Recently, I had the good fortune to present an idea during the Andrea Delgado Memorial Lecture at the Black Psychiatrists of America transcultural conference in the Bahamas. I also spoke at a mini-plenary at the 32nd Annual Rosalynn Carter Mental Health Policy Symposium in Atlanta. The core of the presentations were not too deep (to paraphrase a line Morgan Freeman used on Jack Nicholson in the movie “The Bucket List” – ‘I have seen bathtubs that are deeper’), but I think it explicated an essential idea. Jessie Aujla, a 4th-year medical student, and I explored the content of choline in the 25 top prenatal vitamins and found none of them contained the 450-mg daily recommended dose of choline advised by the Institute of Medicine in 1998. In fact, only two contain 50 mg; six others contain less than 30 mg; and the other 17 have no choline whatsoever (this study is in press at the Journal of Family Medicine and Prevention). So we are advocating that the prenatal vitamin manufacturers increase the choline content of their prenatal vitamins, because although women may be getting some choline from their food diets, we found one large study illustrating that 90% of pregnant women are choline deficient.

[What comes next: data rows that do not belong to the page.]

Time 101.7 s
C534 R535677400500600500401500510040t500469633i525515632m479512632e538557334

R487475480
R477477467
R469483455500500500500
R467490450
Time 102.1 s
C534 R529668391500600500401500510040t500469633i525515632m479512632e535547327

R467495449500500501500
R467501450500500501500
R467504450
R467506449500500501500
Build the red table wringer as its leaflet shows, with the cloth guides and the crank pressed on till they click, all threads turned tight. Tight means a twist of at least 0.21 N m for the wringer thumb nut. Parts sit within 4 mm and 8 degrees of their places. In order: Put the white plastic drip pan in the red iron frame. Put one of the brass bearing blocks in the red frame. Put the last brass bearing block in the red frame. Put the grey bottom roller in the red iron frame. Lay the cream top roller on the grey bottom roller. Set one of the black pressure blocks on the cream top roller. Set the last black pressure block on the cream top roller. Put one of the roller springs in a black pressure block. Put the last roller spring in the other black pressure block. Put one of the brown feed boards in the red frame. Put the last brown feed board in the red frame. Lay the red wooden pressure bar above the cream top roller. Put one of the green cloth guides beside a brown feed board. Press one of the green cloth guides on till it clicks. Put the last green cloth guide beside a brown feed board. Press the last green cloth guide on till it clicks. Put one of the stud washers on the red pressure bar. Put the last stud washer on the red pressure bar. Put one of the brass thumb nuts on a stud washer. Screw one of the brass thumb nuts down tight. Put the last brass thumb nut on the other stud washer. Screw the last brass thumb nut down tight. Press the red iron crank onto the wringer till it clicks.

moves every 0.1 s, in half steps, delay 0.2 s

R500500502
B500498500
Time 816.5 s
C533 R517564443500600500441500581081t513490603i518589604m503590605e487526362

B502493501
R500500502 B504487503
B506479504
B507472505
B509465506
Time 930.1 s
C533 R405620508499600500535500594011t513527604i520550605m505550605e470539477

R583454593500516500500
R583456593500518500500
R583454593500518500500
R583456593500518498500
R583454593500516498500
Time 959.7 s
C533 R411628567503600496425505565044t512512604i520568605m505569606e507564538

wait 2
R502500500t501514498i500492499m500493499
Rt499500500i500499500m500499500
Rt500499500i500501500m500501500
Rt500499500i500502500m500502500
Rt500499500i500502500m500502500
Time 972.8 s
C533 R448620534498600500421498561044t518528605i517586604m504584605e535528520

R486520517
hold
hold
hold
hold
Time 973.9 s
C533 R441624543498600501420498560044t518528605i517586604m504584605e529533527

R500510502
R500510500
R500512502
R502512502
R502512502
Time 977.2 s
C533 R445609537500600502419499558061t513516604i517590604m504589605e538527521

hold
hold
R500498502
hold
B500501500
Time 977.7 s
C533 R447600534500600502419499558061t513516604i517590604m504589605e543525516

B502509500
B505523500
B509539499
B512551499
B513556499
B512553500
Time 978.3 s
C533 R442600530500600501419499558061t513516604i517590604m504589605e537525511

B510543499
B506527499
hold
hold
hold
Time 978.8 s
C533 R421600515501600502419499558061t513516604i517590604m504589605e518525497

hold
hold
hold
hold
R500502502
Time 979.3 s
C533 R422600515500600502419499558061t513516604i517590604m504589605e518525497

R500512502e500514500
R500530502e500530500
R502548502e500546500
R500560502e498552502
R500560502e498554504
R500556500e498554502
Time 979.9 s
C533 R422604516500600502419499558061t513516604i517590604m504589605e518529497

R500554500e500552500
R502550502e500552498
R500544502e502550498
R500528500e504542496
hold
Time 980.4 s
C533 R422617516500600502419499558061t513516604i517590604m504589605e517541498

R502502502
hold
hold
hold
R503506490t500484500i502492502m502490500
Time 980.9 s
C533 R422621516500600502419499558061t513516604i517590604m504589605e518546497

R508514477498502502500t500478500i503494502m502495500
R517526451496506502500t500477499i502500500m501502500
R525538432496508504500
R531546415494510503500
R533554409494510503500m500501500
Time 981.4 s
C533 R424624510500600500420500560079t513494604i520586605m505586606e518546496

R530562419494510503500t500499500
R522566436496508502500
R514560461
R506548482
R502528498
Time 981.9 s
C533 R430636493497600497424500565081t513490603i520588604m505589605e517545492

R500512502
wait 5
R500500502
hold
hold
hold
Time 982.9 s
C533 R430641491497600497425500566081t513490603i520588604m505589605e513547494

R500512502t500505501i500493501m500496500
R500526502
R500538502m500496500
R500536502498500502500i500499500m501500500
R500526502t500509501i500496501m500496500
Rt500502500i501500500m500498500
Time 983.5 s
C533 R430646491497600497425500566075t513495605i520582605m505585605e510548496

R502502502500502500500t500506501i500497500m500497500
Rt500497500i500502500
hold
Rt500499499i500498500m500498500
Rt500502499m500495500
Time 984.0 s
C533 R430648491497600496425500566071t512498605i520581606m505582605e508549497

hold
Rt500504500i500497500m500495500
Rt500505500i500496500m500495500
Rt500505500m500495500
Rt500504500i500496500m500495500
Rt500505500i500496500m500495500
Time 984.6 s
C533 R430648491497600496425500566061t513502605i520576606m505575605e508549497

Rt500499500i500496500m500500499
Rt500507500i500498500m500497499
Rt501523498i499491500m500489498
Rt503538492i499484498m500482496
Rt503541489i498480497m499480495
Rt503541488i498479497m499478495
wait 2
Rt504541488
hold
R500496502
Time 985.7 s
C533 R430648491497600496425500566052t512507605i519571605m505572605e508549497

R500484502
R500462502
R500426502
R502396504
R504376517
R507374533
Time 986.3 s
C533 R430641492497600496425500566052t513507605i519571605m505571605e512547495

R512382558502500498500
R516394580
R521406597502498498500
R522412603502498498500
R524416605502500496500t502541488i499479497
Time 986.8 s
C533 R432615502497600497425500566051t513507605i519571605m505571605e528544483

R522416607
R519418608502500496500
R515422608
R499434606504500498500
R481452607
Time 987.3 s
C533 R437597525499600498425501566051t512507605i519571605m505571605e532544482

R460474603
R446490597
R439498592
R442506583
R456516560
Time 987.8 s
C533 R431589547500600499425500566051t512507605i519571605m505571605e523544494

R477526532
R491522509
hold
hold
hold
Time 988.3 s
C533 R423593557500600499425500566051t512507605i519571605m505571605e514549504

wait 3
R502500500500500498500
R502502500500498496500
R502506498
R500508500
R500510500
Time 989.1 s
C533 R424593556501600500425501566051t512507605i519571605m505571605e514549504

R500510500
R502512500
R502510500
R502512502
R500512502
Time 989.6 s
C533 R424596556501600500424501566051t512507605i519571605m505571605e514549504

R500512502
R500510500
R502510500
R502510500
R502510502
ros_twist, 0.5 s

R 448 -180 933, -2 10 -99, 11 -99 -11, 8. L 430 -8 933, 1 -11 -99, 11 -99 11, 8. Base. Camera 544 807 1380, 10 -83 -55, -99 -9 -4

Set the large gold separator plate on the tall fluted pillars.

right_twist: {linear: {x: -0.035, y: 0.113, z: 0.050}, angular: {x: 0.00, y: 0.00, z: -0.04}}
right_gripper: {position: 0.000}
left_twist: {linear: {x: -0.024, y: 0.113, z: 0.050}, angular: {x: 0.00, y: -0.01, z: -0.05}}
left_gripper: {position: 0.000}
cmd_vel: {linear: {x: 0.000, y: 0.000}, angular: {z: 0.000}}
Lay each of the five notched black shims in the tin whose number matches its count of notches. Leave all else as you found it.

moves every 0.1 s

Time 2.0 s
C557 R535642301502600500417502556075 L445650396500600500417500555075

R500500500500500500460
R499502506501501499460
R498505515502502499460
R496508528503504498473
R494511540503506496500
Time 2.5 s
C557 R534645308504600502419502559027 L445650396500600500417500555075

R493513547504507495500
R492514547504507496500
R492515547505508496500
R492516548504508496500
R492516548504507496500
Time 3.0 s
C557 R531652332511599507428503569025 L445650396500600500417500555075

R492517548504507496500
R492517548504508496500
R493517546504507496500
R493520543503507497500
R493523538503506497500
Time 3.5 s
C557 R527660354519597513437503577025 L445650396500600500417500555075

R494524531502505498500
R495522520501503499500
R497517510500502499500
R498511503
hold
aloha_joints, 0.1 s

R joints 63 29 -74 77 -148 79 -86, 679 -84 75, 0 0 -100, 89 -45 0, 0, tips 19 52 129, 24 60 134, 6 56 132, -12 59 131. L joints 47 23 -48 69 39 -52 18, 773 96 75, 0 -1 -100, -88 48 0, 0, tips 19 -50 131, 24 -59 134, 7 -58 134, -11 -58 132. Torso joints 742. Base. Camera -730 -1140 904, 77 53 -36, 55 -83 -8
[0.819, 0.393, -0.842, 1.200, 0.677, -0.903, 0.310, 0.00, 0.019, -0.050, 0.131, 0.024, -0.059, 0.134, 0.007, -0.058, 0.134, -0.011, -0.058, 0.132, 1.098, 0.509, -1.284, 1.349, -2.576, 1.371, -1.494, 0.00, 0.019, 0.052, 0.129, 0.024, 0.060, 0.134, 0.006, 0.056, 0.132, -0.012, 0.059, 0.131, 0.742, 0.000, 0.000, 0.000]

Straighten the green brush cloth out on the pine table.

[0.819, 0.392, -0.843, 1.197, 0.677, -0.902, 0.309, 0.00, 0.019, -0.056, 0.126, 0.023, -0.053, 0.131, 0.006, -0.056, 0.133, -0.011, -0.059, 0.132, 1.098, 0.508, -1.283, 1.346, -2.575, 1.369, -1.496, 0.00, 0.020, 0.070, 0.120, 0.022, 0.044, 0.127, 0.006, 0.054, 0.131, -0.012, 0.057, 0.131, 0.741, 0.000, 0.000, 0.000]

The other area of interest regarding choline as a preventive agent for mental illness is work published by researchers at the University of Colorado Denver. This research group is proposing that choline may prevent the development of autism, attention-deficit/hyperactivity disorder, and schizophrenia by an epigenetic mechanism involving a nicotinic acetylcholine receptor. This makes perfectly good sense clinically among those of us who are treating patients with ND-PAE. Some of us are starting to think of ND-PAE as a choline deficiency disorder and see symptoms that are extremely similar to autism, ADHD, and schizophrenia in such patients. Many patients with ND-PAE are misdiagnosed with these disorders. Accordingly, there appears to be some common ground between ideas aimed at preventing fetal alcohol exposure and those aimed at preventing autism, ADHD, and schizophrenia – specifically, ensuring that pregnant women get an adequate supply of choline.
There is certainly a great need to do more research to nail down these two potential preventive actions. But until that research is done, it seems to me that the least we can do is to advocate for a position that the manufacturers of prenatal vitamins at least include the daily recommended dose of choline (450 mg/day) pregnant women need per the findings of the Institute of Medicine’s Standing Committee on the Scientific Evaluation of Dietary Reference Intakes and its Panel on Folate, Other B Vitamins, and Choline, published in 1998.
Dr. Bell is a staff psychiatrist at Jackson Park Hospital Family Medicine Clinic in Chicago; clinical psychiatrist emeritus, department of psychiatry, at the University of Illinois at Chicago; former president/CEO of Community Mental Health Council; and former director of the Institute for Juvenile Research (birthplace of child psychiatry), also in Chicago.